Inammissibili i ricorsi che chiedono rilettura delle prove e la lieve entità (Cass. pen. Sez. VII n. 29149 del 31.07.2026)

Principi di diritto (Massima)
Esula dai poteri della Corte di cassazione la rilettura degli elementi di fatto posti a sostegno della decisione, il cui apprezzamento è riservato in via esclusiva al giudice di merito; non integra il vizio di legittimità la mera prospettazione di una diversa valutazione delle risultanze processuali. Anche dopo la modifica dell’art. 606, lett. e), cod. proc. pen. ad opera della legge 20 febbraio 2006, n. 46, resta immutata la natura del sindacato di legittimità sulla motivazione, restando preclusa la pura rilettura dei fatti e l’autonoma adozione di nuovi parametri di ricostruzione. Il riconoscimento della lieve entità di cui all’art. 73, comma 5, d.P.R. n. 309/1990 richiede una valutazione complessiva di tutti gli elementi normativamente indicati — mezzi, modalità e circostanze dell’azione, quantità e qualità della sostanza — e va escluso quando anche uno solo di essi porti a negare la minima offensività.

Il Fatto

La Corte di appello di Messina, con sentenza del 6 ottobre 2025, in parziale riforma della pronuncia del Tribunale di Patti del 21 maggio 2024, disponeva il dissequestro e la restituzione agli aventi diritto delle somme in sequestro e, nel resto, confermava la condanna dei due imputati per il reato di cui all’art. 73, commi 1 e 4, d.P.R. n. 309/1990.

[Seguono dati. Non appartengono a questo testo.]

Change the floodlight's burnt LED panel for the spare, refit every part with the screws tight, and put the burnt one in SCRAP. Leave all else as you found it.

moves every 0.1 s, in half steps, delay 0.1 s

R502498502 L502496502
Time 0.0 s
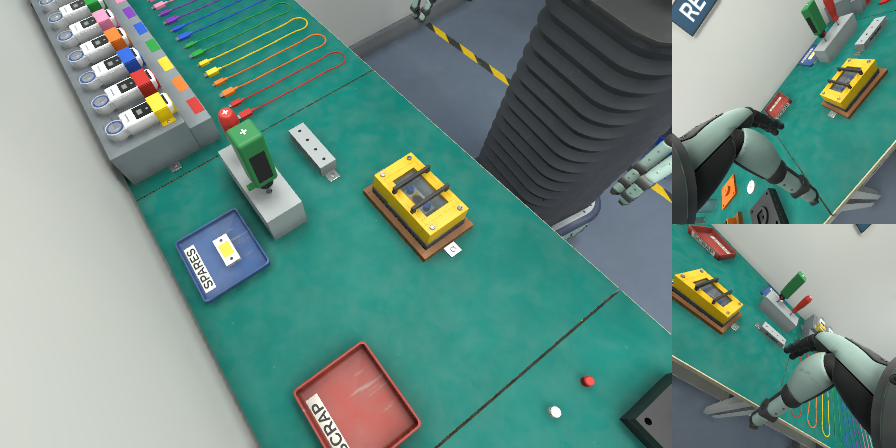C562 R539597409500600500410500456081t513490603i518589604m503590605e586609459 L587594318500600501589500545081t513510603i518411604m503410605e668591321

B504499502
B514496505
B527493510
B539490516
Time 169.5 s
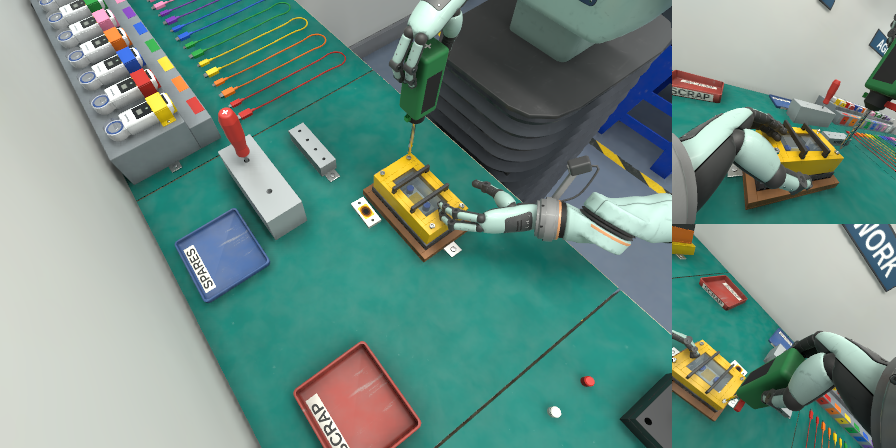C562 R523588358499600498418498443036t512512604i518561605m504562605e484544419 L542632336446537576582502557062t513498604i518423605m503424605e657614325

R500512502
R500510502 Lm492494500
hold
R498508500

Avverso tale sentenza i due condannati proponevano ricorso per cassazione, deducendo tre motivi: l’erronea applicazione di legge quanto all’imputazione ascritta a uno di essi, l’omessa riqualificazione del fatto ai sensi dell’art. 73, comma 5, d.P.R. n. 309/1990 e il vizio di motivazione sulla configurazione della penale responsabilità.

La Motivazione della Corte

La Sezione VII ha dichiarato inammissibili i ricorsi, perché proposti con motivi non deducibili in sede di legittimità. Quanto al primo e al terzo motivo, la Corte ha ribadito che esula dai suoi poteri una rilettura degli elementi di fatto posti a sostegno della decisione, riservati in via esclusiva al giudice di merito.

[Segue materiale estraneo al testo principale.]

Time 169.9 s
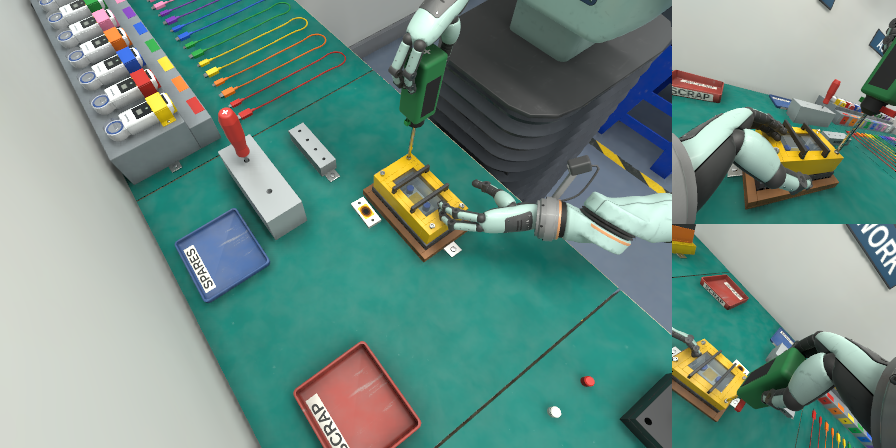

Il Collegio ha richiamato la giurisprudenza per cui, anche dopo la modifica dell’art. 606, lett. e), cod. proc. pen. operata dalla legge n. 46/2006, resta immutata la natura del sindacato sulla motivazione: al giudice di legittimità è preclusa la pura rilettura dei fatti e l’adozione di autonomi parametri di ricostruzione (Sez. U n. 6402 del 1997; Sez. V n. 17905 del 2006). Non sono quindi consentite censure che si risolvano nella prospettazione di una diversa valutazione delle circostanze già esaminate dal giudice di merito (Sez. VI n. 22445 del 2009).

I ricorrenti, dunque, invocavano una considerazione alternativa del compendio probatorio senza confrontarsi con specificità con l’iter logico-giuridico seguito dalla Corte territoriale per affermare la loro responsabilità.

Quanto alla lieve entità, la doglianza è stata ritenuta manifestamente infondata. La Corte ha ricordato che il riconoscimento della fattispecie richiede un’adeguata valutazione complessiva del fatto, in relazione a mezzi, modalità e circostanze dell’azione, nonché a qualità e quantità della sostanza con riferimento al grado di purezza (Sez. VI n. 1428 del 2017; Sez. VI n. 39977 del 2013). La qualificazione ex art. 73, comma 5, deve costituire l’approdo di tale valutazione complessiva e riflettersi nella motivazione.

Nel caso concreto, la Corte territoriale ha offerto una motivazione adeguata sul diniego, valorizzando aspetti rivelatori della professionalità, e non estemporaneità, dell’attività di spaccio, negando così la ricorrenza della più lieve ipotesi. All’inammissibilità dei ricorsi è seguita la condanna dei ricorrenti al pagamento delle spese processuali e di euro 3.000,00 ciascuno in favore della Cassa delle ammende (Corte cost. n. 186/2000).

Nota della Redazione

Ogni decisione citata è verificata sul provvedimento originale. Quando il documento può essere legittimamente ripubblicato senza esporre dati personali, mettiamo a disposizione anche il testo integrale.